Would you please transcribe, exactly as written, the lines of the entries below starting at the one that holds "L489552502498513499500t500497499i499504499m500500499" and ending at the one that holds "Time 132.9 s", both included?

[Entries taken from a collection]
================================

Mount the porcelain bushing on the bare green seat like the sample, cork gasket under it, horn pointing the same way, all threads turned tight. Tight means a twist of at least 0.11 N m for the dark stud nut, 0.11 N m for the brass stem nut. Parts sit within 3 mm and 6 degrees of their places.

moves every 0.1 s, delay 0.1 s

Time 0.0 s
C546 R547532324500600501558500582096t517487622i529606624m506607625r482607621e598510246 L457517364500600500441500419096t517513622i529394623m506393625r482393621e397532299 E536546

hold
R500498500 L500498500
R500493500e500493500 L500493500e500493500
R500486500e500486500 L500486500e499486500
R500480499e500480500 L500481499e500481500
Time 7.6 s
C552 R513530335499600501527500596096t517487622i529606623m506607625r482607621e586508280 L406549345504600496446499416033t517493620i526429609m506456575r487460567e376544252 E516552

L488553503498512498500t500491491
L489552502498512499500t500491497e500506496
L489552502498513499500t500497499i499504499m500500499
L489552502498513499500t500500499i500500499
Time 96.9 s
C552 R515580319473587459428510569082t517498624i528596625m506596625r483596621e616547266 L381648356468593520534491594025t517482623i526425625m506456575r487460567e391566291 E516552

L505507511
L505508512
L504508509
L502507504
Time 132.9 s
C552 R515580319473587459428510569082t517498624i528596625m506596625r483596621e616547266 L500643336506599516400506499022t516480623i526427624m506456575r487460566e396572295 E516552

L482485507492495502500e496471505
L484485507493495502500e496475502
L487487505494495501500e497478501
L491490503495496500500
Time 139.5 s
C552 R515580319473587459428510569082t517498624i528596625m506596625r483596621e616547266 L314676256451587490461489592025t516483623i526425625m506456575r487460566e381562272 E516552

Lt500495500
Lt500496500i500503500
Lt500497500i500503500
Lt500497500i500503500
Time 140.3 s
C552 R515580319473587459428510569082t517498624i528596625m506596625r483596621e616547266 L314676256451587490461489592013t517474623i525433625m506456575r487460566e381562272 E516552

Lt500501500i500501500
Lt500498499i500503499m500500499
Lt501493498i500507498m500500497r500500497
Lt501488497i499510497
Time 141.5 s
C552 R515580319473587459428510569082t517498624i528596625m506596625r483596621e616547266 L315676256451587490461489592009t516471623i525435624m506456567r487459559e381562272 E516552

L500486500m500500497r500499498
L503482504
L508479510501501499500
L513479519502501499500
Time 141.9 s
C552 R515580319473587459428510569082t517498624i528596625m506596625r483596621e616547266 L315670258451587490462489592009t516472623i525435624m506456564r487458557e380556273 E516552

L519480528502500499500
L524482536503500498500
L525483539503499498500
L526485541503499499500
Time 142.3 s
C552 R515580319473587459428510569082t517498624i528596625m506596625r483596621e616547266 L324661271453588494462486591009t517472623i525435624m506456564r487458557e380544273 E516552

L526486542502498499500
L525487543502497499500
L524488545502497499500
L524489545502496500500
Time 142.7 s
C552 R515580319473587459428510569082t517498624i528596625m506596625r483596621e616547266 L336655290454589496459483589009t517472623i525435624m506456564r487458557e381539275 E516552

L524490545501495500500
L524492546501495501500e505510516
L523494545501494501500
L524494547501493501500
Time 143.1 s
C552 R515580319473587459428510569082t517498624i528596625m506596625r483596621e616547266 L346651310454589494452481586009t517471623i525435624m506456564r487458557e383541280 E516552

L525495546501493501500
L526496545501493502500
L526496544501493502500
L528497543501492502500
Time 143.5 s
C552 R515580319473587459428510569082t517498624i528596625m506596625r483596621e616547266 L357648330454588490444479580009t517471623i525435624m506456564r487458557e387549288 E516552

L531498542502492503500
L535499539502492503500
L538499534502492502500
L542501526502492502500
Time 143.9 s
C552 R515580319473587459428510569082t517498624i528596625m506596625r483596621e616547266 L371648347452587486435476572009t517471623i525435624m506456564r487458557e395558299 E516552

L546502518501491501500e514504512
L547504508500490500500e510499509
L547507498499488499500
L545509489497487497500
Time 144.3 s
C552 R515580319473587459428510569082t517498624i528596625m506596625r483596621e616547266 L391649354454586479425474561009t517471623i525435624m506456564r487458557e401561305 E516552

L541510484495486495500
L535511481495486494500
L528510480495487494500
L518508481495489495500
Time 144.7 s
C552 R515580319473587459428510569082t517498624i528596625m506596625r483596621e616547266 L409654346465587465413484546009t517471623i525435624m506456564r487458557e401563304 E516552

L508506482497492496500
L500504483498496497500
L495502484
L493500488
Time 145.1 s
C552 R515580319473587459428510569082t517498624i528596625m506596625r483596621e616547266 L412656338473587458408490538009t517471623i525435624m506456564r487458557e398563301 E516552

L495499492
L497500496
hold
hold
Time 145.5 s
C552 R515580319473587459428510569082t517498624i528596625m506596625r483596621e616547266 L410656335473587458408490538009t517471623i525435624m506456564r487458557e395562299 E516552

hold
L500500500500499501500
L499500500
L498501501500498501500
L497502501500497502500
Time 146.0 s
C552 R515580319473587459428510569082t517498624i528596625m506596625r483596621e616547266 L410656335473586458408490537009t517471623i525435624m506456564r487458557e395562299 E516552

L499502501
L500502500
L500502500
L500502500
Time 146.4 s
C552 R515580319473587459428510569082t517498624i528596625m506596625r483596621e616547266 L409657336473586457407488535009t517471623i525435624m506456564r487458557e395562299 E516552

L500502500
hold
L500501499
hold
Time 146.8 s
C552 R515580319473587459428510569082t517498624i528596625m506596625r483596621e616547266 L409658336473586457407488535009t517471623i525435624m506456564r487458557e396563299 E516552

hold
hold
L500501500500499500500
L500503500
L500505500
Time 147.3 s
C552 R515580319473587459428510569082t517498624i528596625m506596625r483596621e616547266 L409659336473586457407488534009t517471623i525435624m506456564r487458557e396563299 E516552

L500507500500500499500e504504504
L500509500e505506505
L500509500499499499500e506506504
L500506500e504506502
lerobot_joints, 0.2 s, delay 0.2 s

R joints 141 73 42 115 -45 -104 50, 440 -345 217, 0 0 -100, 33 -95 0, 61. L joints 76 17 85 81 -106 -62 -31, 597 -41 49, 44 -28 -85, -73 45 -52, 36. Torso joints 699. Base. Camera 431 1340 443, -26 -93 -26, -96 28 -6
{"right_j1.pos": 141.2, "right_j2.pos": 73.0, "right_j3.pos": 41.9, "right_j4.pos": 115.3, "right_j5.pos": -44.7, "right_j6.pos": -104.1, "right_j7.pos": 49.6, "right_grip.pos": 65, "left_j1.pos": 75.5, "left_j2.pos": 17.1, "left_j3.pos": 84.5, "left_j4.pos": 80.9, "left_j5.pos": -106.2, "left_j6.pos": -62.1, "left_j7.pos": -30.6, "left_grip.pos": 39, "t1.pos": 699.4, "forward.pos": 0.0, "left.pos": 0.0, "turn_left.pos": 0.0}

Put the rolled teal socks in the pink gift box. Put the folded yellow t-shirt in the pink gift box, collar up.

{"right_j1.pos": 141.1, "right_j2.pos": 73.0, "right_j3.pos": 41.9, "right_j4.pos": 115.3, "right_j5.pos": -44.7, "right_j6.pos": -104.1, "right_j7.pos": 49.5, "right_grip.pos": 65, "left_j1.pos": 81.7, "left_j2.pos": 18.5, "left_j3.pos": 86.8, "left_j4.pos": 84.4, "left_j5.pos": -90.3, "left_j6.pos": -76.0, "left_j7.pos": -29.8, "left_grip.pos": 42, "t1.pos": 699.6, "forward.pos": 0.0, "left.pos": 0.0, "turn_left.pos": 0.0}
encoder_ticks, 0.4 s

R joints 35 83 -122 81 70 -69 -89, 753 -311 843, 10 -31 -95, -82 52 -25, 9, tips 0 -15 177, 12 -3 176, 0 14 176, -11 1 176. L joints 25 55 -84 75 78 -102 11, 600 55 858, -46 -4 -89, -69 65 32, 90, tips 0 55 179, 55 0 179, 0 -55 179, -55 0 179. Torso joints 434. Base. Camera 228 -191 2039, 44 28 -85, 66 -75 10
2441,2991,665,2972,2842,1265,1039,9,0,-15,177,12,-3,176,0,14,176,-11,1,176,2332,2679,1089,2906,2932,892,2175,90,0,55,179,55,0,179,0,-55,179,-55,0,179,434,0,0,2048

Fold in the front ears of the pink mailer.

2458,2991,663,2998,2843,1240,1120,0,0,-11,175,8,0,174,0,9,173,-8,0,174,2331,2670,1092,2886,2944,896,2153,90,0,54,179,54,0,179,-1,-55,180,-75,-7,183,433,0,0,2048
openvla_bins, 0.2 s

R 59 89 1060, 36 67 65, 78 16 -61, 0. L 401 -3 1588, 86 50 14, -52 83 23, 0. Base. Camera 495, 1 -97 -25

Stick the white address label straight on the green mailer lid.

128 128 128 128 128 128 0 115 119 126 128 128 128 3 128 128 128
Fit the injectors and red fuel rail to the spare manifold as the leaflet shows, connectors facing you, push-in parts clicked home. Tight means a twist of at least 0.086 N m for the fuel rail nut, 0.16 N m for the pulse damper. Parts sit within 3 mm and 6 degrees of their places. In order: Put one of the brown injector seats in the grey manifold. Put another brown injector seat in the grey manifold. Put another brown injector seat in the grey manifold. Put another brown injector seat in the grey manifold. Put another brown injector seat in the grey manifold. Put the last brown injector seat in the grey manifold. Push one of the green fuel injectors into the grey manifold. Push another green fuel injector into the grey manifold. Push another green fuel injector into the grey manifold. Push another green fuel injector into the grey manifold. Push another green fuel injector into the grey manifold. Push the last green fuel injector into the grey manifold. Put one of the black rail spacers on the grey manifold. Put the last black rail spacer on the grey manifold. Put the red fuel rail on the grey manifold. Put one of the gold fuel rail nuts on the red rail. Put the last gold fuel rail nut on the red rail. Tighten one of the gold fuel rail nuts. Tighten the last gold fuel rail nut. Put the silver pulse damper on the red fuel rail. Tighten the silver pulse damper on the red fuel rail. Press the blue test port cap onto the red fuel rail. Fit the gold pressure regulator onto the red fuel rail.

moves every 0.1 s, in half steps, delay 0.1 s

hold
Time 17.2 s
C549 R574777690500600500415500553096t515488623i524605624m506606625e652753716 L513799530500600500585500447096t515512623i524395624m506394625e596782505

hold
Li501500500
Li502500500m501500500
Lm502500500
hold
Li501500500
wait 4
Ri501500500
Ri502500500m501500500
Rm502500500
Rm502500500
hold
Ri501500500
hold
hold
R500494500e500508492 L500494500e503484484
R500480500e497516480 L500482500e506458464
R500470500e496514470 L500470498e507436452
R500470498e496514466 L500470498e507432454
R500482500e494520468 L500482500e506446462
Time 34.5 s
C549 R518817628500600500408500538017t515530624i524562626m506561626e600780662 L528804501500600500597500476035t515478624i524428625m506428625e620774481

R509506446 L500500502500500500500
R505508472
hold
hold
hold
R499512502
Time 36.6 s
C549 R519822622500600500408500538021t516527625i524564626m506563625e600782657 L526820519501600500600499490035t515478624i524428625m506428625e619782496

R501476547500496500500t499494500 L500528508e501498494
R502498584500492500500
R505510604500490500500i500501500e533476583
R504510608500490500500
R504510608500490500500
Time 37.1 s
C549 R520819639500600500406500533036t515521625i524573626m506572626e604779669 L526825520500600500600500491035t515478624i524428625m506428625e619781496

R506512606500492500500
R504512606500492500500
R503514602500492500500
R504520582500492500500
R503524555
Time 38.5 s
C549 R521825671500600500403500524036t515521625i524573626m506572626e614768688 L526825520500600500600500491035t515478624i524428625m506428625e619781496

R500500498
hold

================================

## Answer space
L489552502498513499500t500497499i499504499m500500499
L489552502498513499500t500500499i500500499
Time 96.9 s
C552 R515580319473587459428510569082t517498624i528596625m506596625r483596621e616547266 L381648356468593520534491594025t517482623i526425625m506456575r487460567e391566291 E516552

L505507511
L505508512
L504508509
L502507504
Time 132.9 s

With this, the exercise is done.